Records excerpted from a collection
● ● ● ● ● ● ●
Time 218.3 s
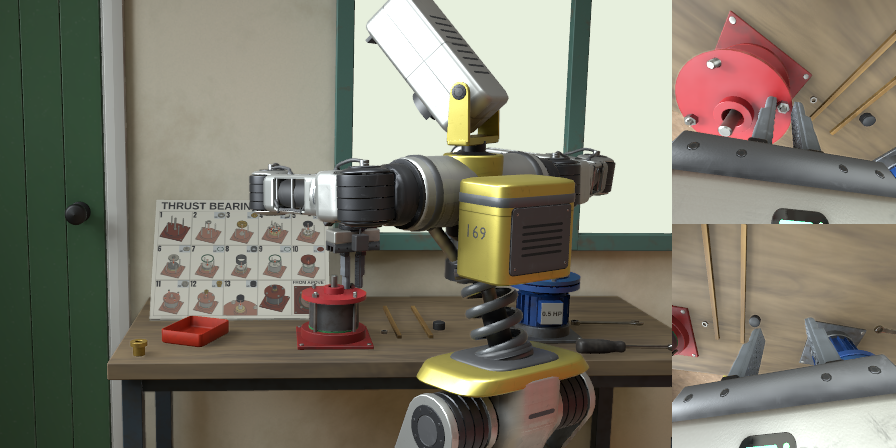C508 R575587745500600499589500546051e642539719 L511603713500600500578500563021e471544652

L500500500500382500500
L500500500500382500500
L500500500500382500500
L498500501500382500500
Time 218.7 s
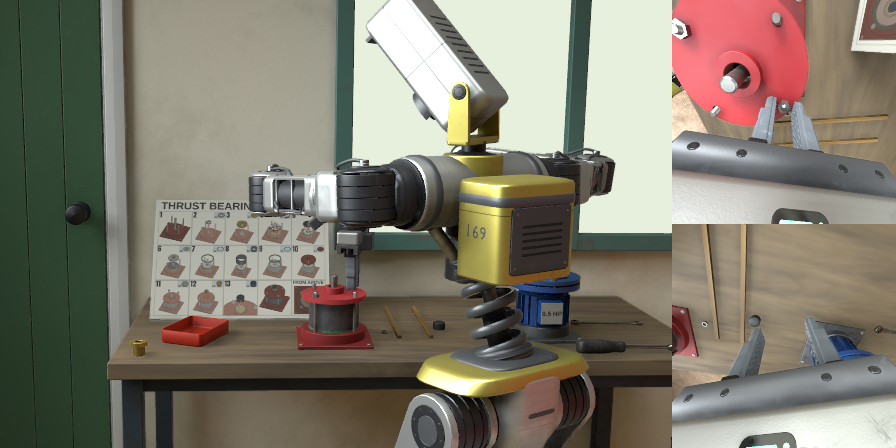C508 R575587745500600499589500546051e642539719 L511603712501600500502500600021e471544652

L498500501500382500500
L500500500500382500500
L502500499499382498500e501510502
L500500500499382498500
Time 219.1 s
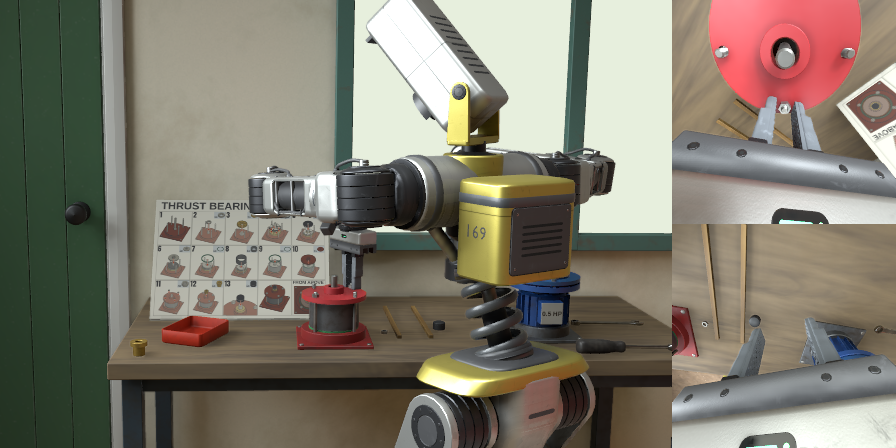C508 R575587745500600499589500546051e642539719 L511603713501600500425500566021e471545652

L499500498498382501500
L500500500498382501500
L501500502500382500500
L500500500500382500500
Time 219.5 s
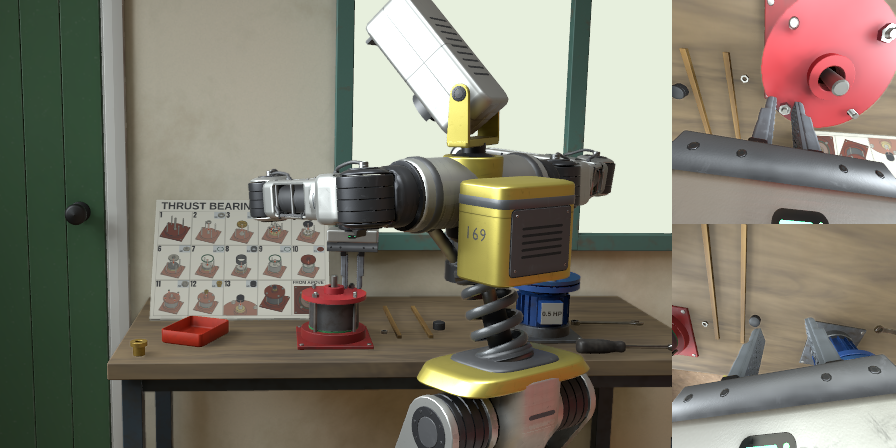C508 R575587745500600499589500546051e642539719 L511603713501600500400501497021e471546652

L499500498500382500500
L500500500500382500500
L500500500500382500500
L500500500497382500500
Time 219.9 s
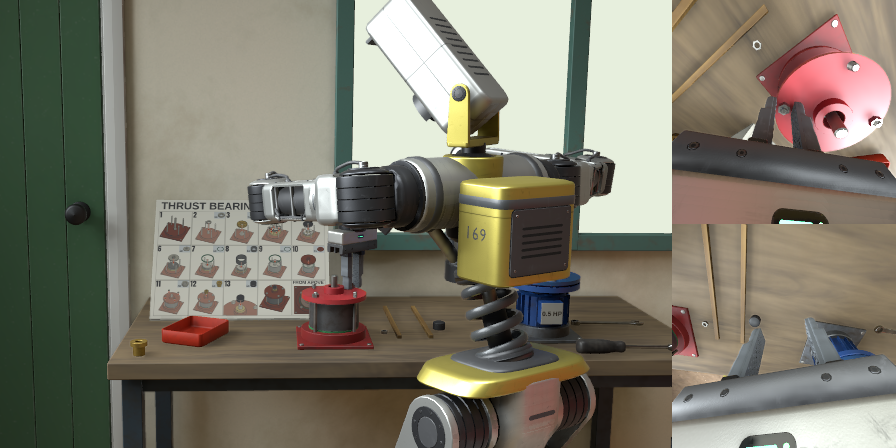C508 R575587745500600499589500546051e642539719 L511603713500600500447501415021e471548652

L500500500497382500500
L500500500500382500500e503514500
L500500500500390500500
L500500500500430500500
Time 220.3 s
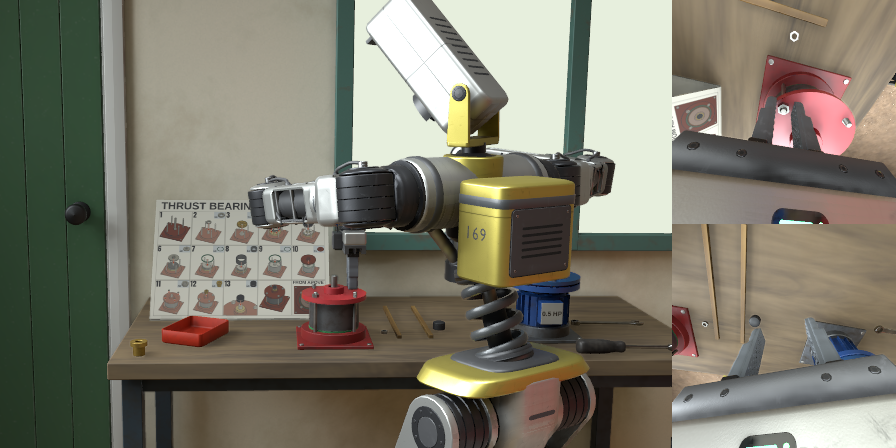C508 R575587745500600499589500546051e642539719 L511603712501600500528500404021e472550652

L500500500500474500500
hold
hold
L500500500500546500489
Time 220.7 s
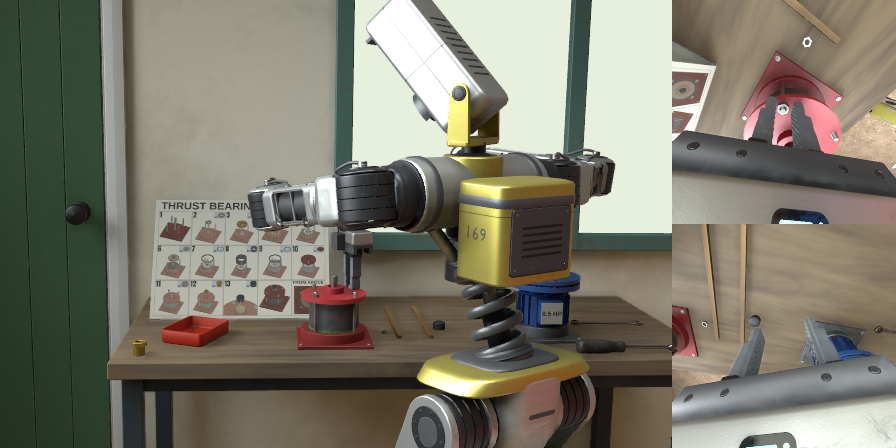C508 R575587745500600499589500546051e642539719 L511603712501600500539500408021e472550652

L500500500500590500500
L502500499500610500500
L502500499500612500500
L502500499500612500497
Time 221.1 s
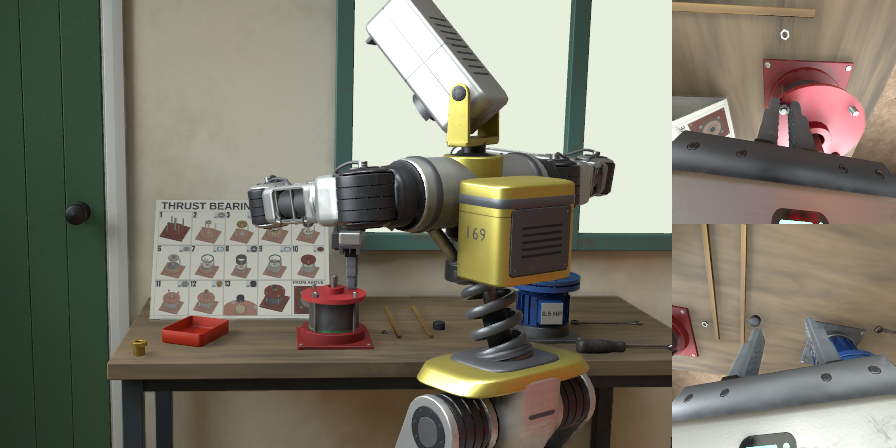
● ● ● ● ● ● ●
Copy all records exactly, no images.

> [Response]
Time 218.3 s
C508 R575587745500600499589500546051e642539719 L511603713500600500578500563021e471544652

L500500500500382500500
L500500500500382500500
L500500500500382500500
L498500501500382500500
Time 218.7 s
C508 R575587745500600499589500546051e642539719 L511603712501600500502500600021e471544652

L498500501500382500500
L500500500500382500500
L502500499499382498500e501510502
L500500500499382498500
Time 219.1 s
C508 R575587745500600499589500546051e642539719 L511603713501600500425500566021e471545652

L499500498498382501500
L500500500498382501500
L501500502500382500500
L500500500500382500500
Time 219.5 s
C508 R575587745500600499589500546051e642539719 L511603713501600500400501497021e471546652

L499500498500382500500
L500500500500382500500
L500500500500382500500
L500500500497382500500
Time 219.9 s
C508 R575587745500600499589500546051e642539719 L511603713500600500447501415021e471548652

L500500500497382500500
L500500500500382500500e503514500
L500500500500390500500
L500500500500430500500
Time 220.3 s
C508 R575587745500600499589500546051e642539719 L511603712501600500528500404021e472550652

L500500500500474500500
hold
hold
L500500500500546500489
Time 220.7 s
C508 R575587745500600499589500546051e642539719 L511603712501600500539500408021e472550652

L500500500500590500500
L502500499500610500500
L502500499500612500500
L502500499500612500497
Time 221.1 s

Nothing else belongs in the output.